Pesona Istri Yang Terabaikan
Terkena mental


__ADS_3

semalaman Farah terjaga, dia masih sedikit ketakutan dengan peristiwa di lift.


gelapnya ruangan di dalam lift, guncangan keras saat lift tiba-tiba terhenti, semua masih terbayang dibenaknya, bahkan dia terkadang takut walau hanya menginjakkan kakinya di lantai rumah sakit.


Farah masih dalam tahap observasi, karena dokter masih menemukan gejala syok di diri Farah.


"pak Devan, bisa kita bicara di ruangan saya?" tanya dokter


"bisa dokter" jawab Devan yang kemudian mengikuti langkah dokter menuju ruangannya.

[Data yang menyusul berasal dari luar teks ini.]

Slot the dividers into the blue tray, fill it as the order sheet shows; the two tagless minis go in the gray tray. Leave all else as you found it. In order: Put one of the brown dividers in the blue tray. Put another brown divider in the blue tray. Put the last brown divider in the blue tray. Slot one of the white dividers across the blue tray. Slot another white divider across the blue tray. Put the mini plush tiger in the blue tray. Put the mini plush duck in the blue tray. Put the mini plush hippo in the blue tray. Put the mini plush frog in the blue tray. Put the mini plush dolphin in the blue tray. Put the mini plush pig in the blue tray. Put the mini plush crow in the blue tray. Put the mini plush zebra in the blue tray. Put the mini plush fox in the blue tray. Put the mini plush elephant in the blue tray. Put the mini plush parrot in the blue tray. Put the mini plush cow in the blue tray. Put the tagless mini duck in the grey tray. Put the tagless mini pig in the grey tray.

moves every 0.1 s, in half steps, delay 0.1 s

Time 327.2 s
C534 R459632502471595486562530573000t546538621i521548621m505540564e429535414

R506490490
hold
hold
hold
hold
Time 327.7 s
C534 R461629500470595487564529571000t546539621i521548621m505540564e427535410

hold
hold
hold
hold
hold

"silahkan duduk" kata dokter.


"ada apa dokter?" tanya Devan penuh kecemasan


"begini pak Devan, sepertinya Bu Farah mengalami trauma atau dalam medis disebut posttraumatic stress disorder, ciri-cirinya Bu Farah mengalami gangguan tidur karena takut gelap, walaupun di dalam ruangan lampu tetap menyala namun saat dia memejamkan mata maka semuanya terasa gelap, dan Bu Farah takut dengan lantai atau nanti akan takut dengan lift jika melihatnya"

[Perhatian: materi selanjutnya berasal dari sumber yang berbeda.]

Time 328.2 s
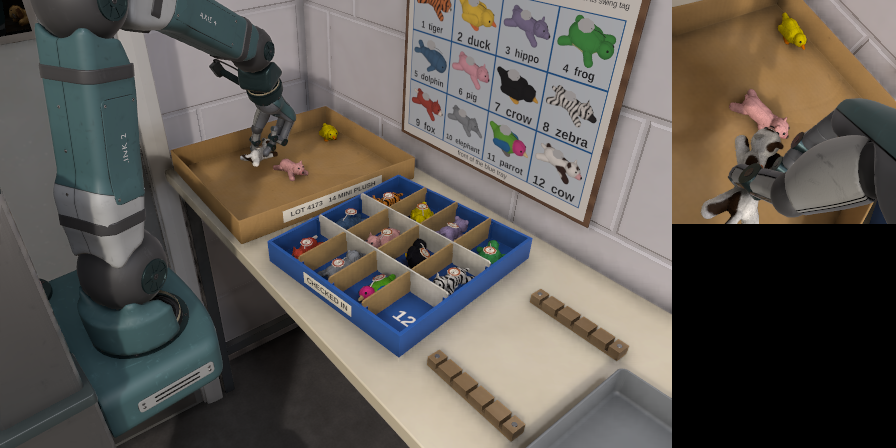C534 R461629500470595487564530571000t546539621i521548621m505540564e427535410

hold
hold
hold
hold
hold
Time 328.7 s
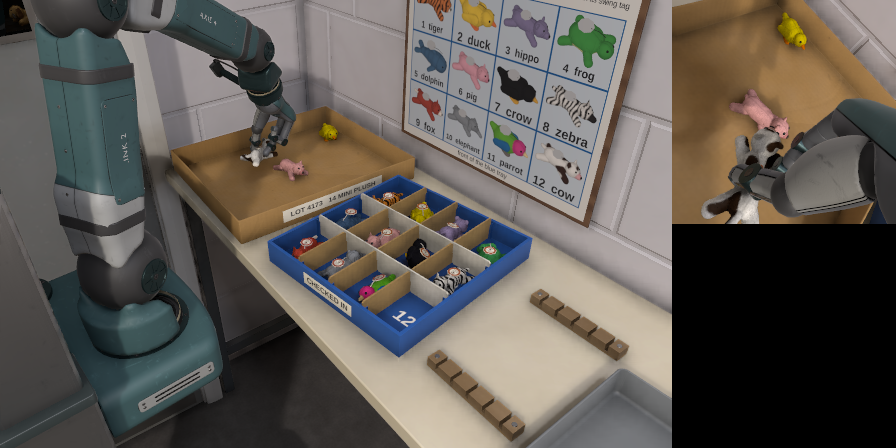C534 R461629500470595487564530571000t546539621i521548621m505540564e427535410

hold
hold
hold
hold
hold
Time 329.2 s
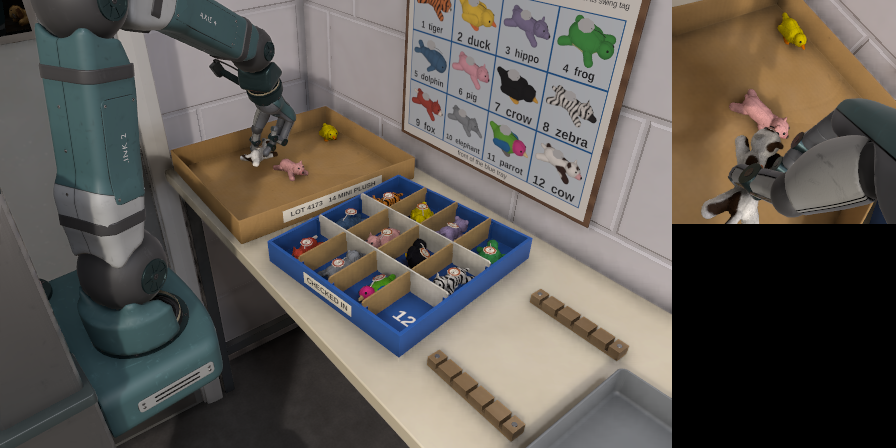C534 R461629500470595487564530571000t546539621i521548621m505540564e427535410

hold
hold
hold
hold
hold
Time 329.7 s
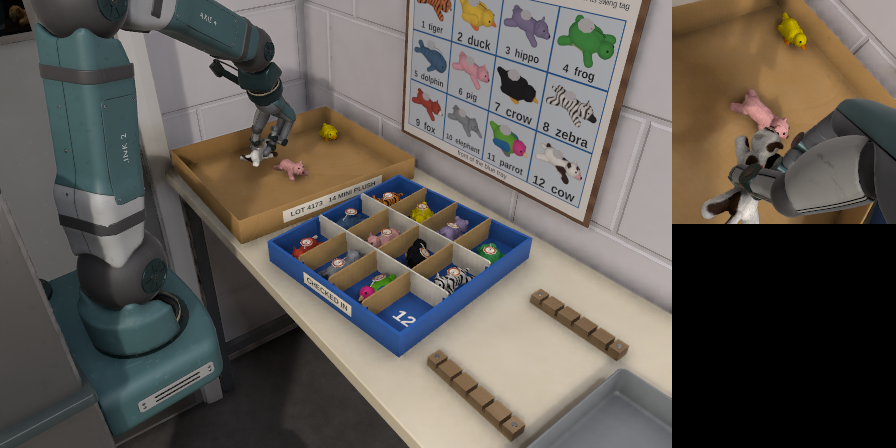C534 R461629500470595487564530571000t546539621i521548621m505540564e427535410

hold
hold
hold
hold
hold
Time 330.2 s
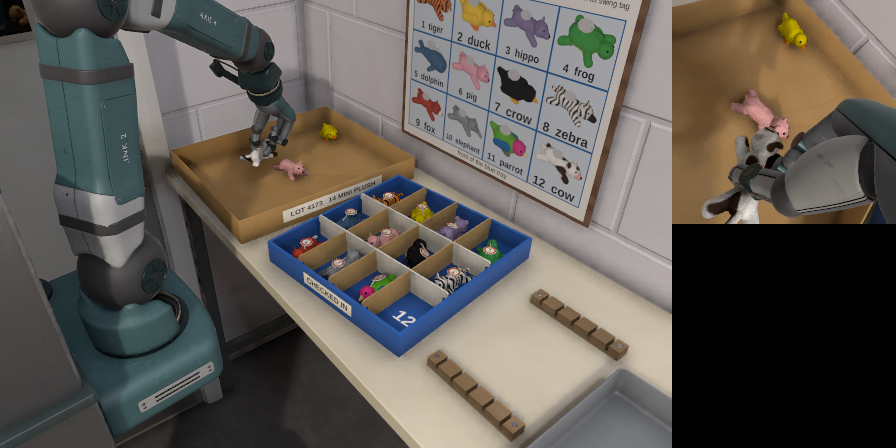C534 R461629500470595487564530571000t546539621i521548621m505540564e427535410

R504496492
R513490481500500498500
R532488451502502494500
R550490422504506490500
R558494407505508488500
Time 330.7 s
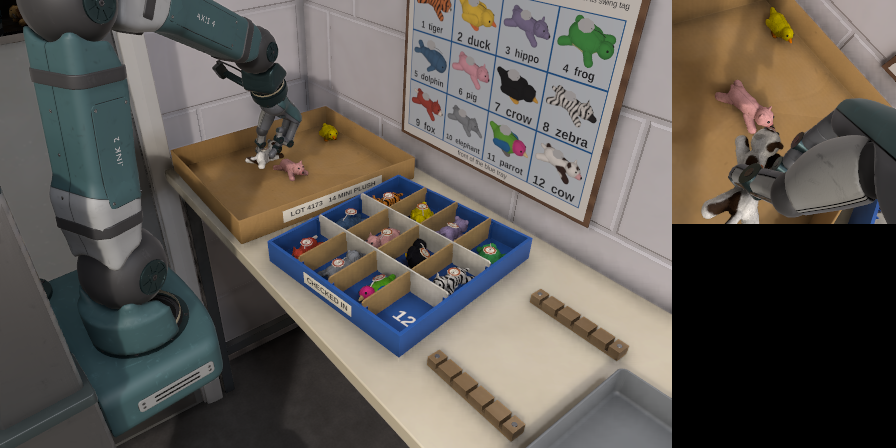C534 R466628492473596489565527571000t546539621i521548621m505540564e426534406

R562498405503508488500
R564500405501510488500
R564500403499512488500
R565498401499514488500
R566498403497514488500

dokter memaparkan semua tentang trauma yang dialami oleh adikknya saat ini, mendengar semua itu membuat Devan semakin kesal.


*****


Farah tidak tau apa yang harus dia lakukan sekarang, dia hanya bisa terbaring di ranjang rumah sakit, melawan rasa ketakutannya saja dia belum bisa, apalagi mencari siapa pelaku dibalik nasib buruknya itu.

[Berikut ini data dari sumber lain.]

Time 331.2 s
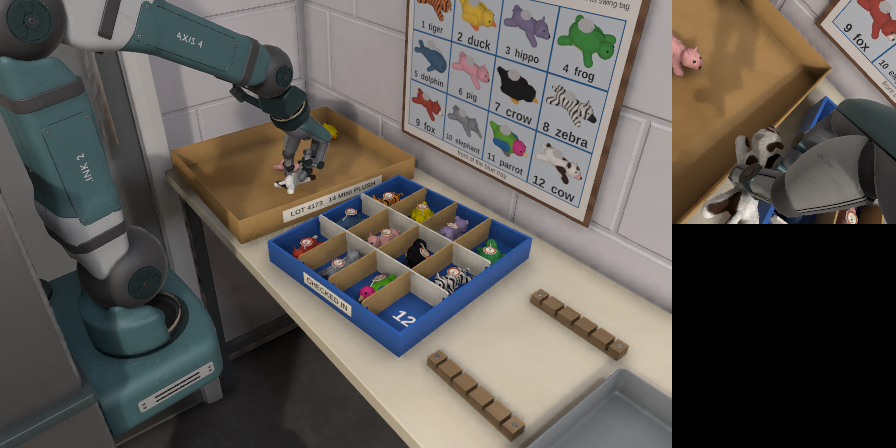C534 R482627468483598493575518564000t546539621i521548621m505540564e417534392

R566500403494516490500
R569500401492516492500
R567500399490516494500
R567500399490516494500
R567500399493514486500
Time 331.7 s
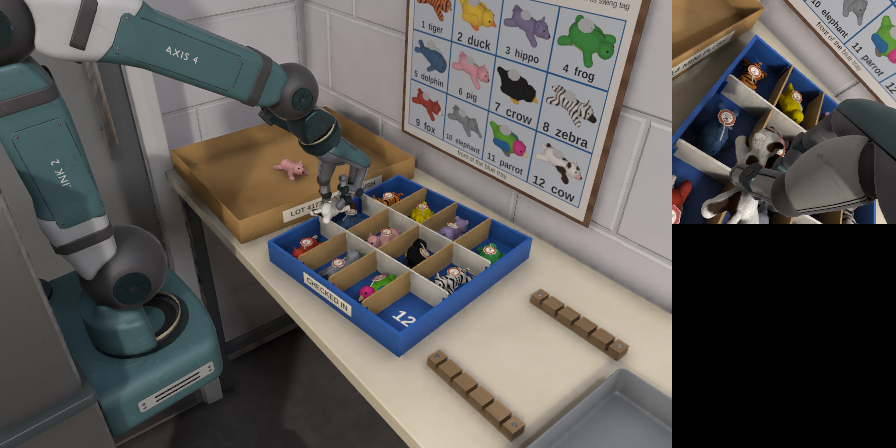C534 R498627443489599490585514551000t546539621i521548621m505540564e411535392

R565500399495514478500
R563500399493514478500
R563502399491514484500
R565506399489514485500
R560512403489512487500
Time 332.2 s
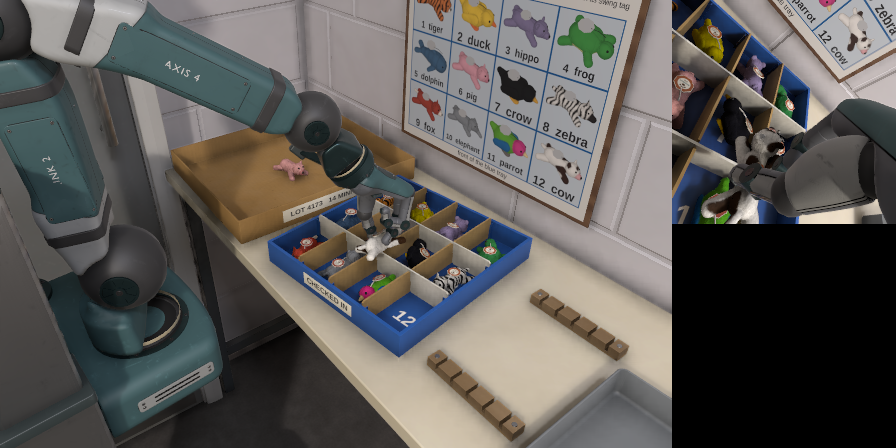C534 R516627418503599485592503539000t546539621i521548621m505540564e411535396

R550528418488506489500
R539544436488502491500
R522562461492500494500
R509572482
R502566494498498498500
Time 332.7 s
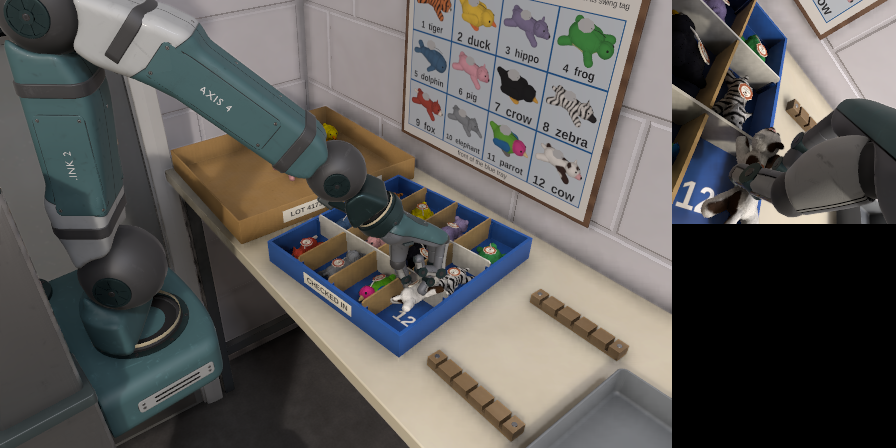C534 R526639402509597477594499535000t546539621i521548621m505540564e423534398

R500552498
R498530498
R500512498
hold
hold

"aku harus kuat, aku harus melawan rasa takut didalam hati dan pikiranku! aku tidak mau seperti ini terus" ujar Farah yang berusaha membangkitkan keberaniannya lagi.


*****


"bos, kita mau kemana?" tanya salah seorang anak buah Anelis.


"kita pergi kesuatu tempat untuk mengunjungi seorang sahabat" Anelis menyunggingkan sedikit senyuman.


Anelis tak perduli dengan ucapan Hans kemarin, dia yakin kakek Hans akan tetap mendukung hubungannya dengan Hans meski dia telah bertindak gegabah.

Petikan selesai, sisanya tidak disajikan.